Readers will find themselves astonished at the extraordinary range of this book. Beginning by resurrecting an obscure Scandinavian philosopher, Peter Wessel Zapffe, Ligotti takes us on a tour of both philosophy and literature that manages to include Schopenhauer, Anne Radcliffe, Thomas De Quincy, H.P. Lovecraft, and Poe. This is no simple ornamental display of learning and range; Ligotti has insights into each of these figures that cut like a razor. He is absolutely unrelenting in his effort to push ideas to their logical conclusions.

But there’s an important response to Ligotti’s claims. He fails to fully engage with the problem of political, as opposed to personal, nihilism. The great majority of humanity has, Ligotti points out, simply decided that “being alive is all right”, despite manifest evidence to the contrary. Our political struggles, this would seem to suggest, are manifestations of our unwillingness to recognize the “malignancy” of life. In this, free market libertarians, neo-conservatives, fascists, and socialists could be said to share a common taste for an eschaton, a way out of the morass.
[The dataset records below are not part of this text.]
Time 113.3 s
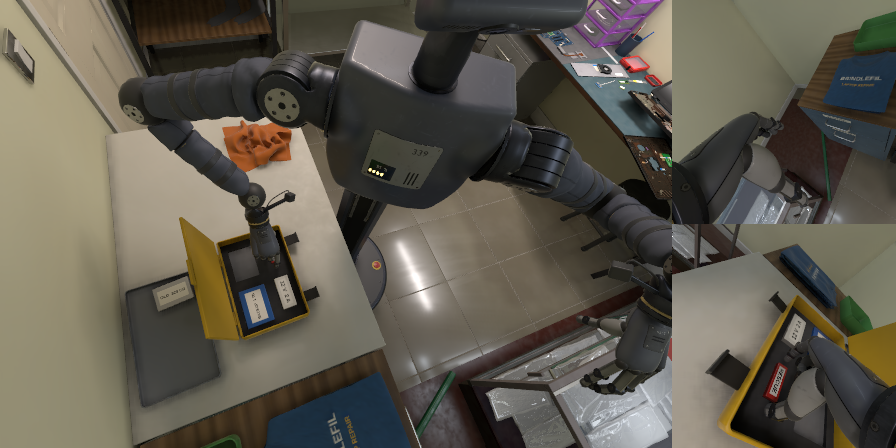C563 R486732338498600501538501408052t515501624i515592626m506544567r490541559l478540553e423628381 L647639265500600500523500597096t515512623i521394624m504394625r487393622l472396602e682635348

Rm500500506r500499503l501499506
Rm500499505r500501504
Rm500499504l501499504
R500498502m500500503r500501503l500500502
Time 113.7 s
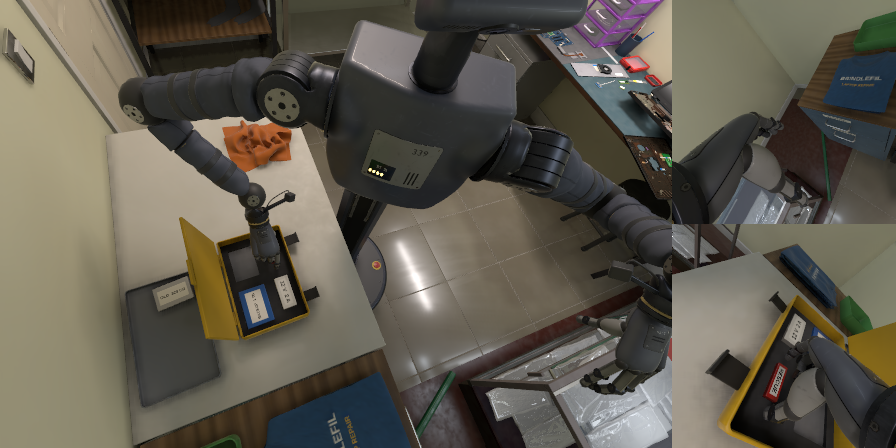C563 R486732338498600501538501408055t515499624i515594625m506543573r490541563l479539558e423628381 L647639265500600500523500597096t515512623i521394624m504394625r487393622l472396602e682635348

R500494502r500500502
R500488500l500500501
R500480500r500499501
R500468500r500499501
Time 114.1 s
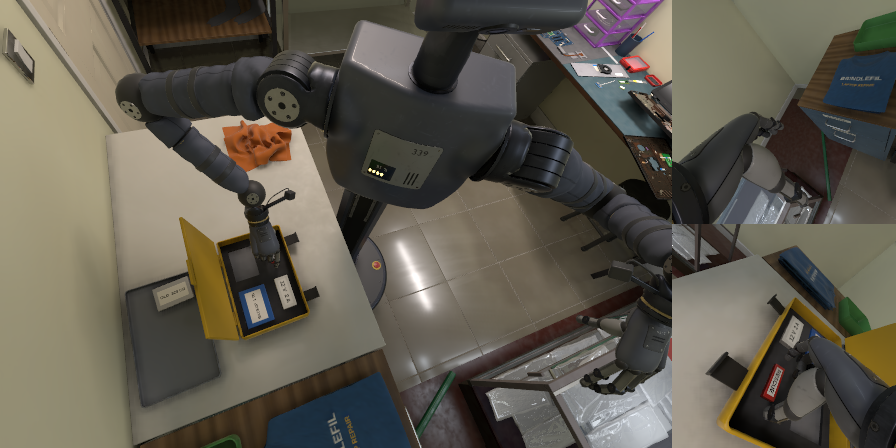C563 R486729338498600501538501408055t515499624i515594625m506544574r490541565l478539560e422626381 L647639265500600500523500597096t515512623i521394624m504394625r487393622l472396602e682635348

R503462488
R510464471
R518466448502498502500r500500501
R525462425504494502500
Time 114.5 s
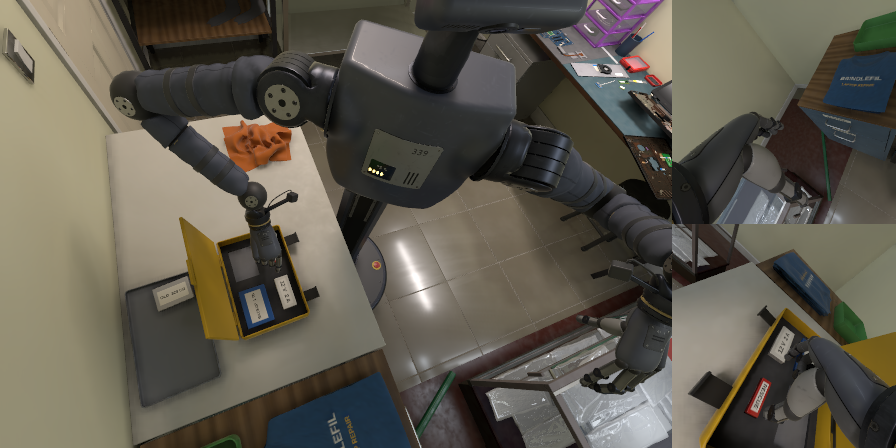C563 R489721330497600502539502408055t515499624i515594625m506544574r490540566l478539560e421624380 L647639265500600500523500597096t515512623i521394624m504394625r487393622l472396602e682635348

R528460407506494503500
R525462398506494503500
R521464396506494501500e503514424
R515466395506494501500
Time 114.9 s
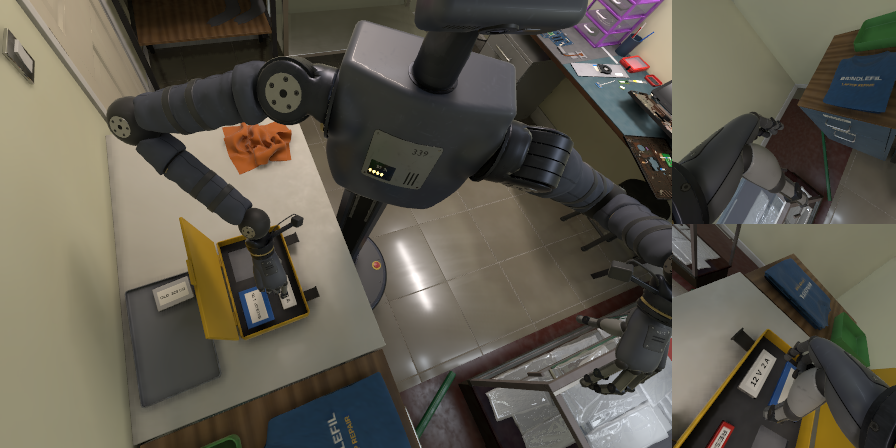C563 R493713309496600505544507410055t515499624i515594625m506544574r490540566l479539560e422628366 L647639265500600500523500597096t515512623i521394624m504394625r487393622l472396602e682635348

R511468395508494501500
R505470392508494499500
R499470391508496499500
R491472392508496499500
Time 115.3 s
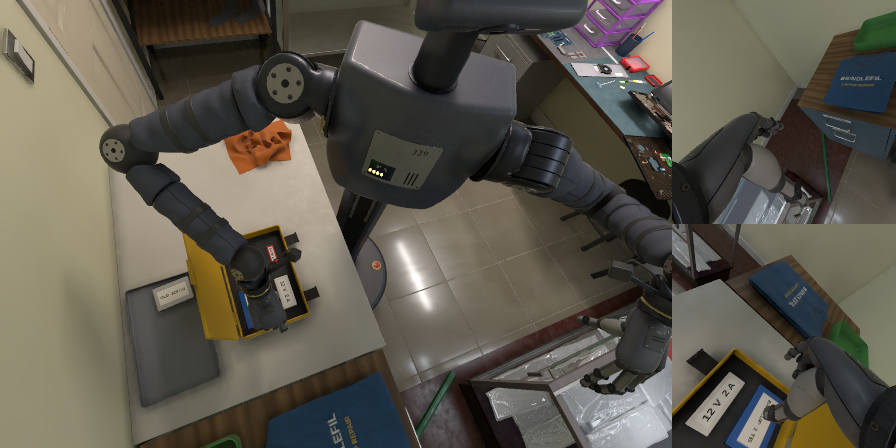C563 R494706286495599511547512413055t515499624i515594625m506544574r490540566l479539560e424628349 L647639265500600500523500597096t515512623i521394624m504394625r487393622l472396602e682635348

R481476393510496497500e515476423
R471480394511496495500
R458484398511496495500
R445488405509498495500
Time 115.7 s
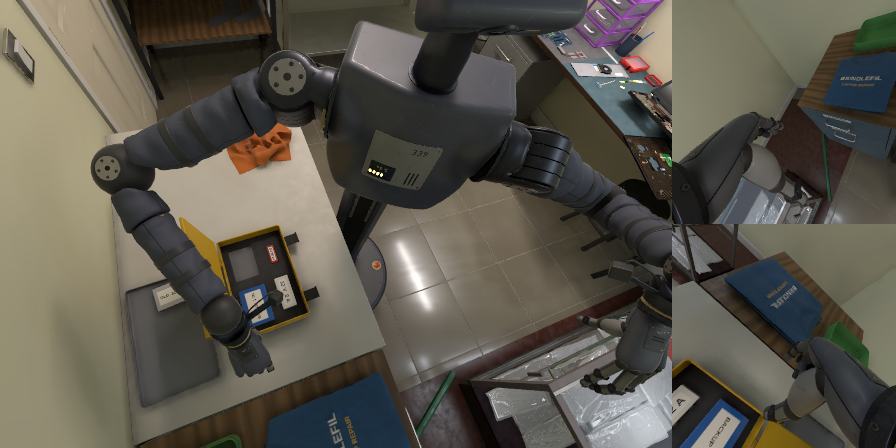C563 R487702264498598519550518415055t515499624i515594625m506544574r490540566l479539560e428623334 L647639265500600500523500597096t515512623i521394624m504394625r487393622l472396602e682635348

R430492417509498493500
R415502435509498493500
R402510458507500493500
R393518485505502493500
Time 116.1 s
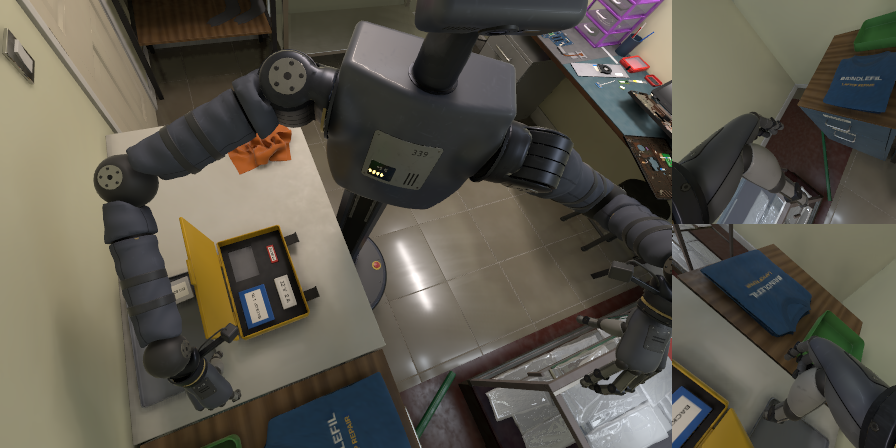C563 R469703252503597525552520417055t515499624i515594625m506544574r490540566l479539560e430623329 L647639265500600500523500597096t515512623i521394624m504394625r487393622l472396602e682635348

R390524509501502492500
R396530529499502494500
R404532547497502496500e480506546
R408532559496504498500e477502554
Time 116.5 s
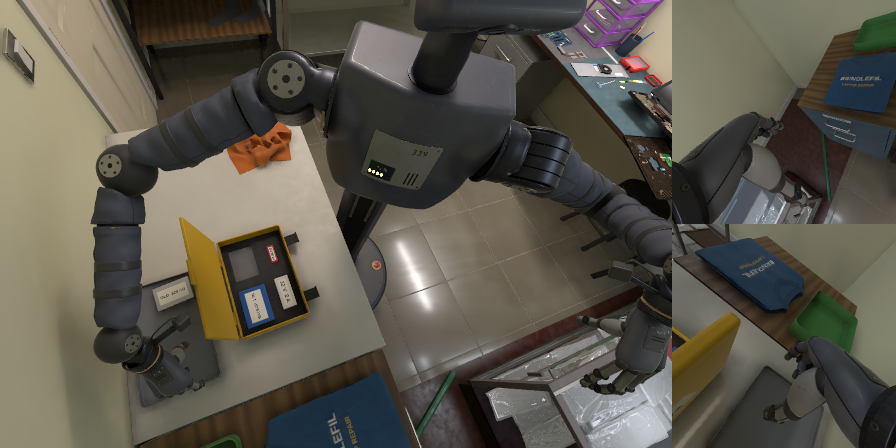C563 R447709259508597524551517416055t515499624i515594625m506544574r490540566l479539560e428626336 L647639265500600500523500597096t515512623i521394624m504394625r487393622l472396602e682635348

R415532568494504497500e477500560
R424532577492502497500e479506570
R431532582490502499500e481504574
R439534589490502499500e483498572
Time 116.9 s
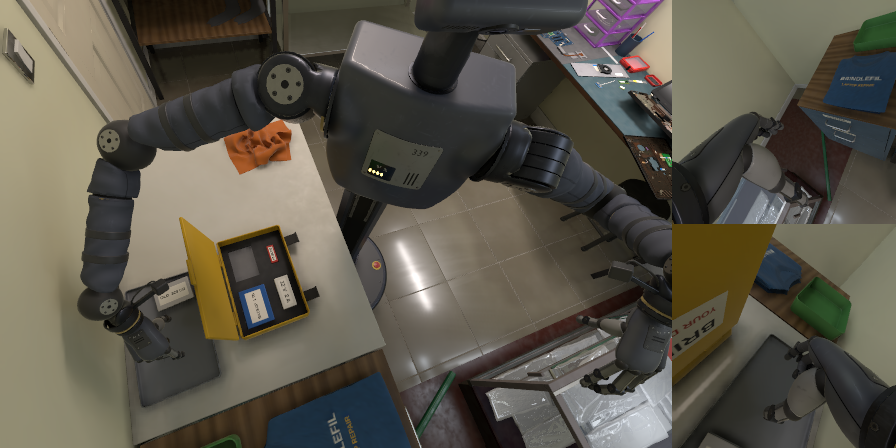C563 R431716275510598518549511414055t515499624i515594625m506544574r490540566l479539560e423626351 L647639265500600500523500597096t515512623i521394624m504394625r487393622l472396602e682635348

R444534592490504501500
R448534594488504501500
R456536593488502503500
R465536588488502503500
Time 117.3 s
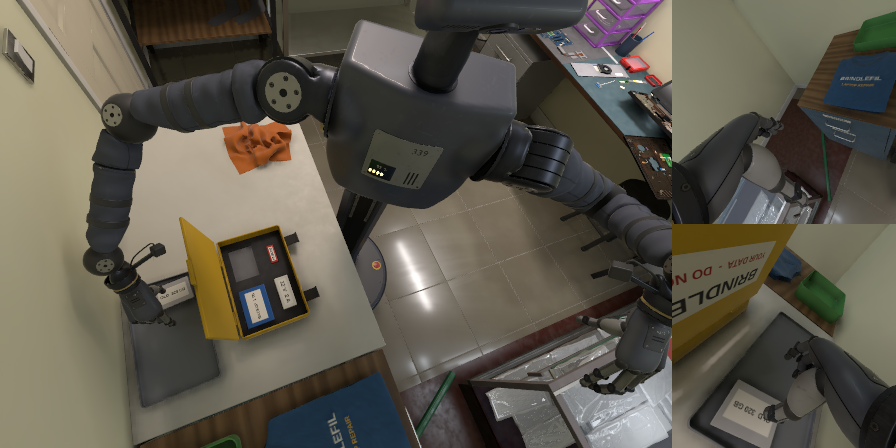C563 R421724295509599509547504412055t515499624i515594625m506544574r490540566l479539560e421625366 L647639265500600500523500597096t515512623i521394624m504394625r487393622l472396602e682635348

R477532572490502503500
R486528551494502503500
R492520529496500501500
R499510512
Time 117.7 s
But I don’t buy it. This idea has a rather common sense answer, one perhaps best summed up in one of Orwell’s most appealing defenses of socialism, an essay cheekily entitled ” Can Socialists be Happy?” No workers paradise, Orwell insisted, would end human suffering or, indeed, human capacity for evil and cruelty. But, it’s an act of bad faith to reason from this that a politics that decreases human suffering is not preferable to one that increases it.

Such commitments might well be an example of what Ligotti describes as Peter Wessel Zappfe’s concept of “anchoring”, the attempt to “stabilize our lives in the tempestuous waters of chaos.” Maybe so, but isn’t bird watching a preferable sort of anchoring in comparison to fascism? Isn’t struggling against fascism even better? (Zappfe is quoted at length, here. His work, “The Last Messiah”, can be read in English translation here on Philosophy Now.)

This doesn’t mean he’s ultimately wrong about his thoroughly depressing conception of what existence means. Indeed, The book should be read, and here some will vociferously disagree, as a kind of self-help book, perhaps an anti-self help book given its theme. If you, like me, have suffered from clinical depression, you may think a work of philosophical pessimism precisely the book you should not read. Isn’t the world, and certain chemical combinations in our own brains, fairly constantly telling us we don’t matter that much anyway? Given the outcry over simple, empathetic stories like the TV show, 13 Reasons Why, it’s hard to imagine what suicide prevention culture would think of Ligotti’s black ruminations.

From another perspective, however, it’s a wonderfully liberating book. Ligotti leaves the reader with no answers. He’s obviously an anti-natalist but doesn’t really think that human beings will get around to making this rather rational choice. He doesn’t advocate suicide and I refuse to believe that anyone not already ready to take that leap into the dark would do it because they read this dour book. Indeed, it helps prove the author’s point if the illusory goodness of life, the smiling mask, can be ripped away by a book, a song, a movie, or a TV series

This may be the best book to hand a person suffering from depression. It certainly was good for me to re-read it after a number of years. We are having an important public discussion about removing the shame and silence surrounding depression and mental health issues more generally. The Conspiracy Against the Human Race deserves some place in this conversation. Depressed? You have reason to be and yet neither you nor your depression matters that much to a cold cosmos. You don’t have to smile, you don’t have to cheer up. You are not the one pretending. You just find yourself, Ligotti writes, “in an abyss of lucidity.”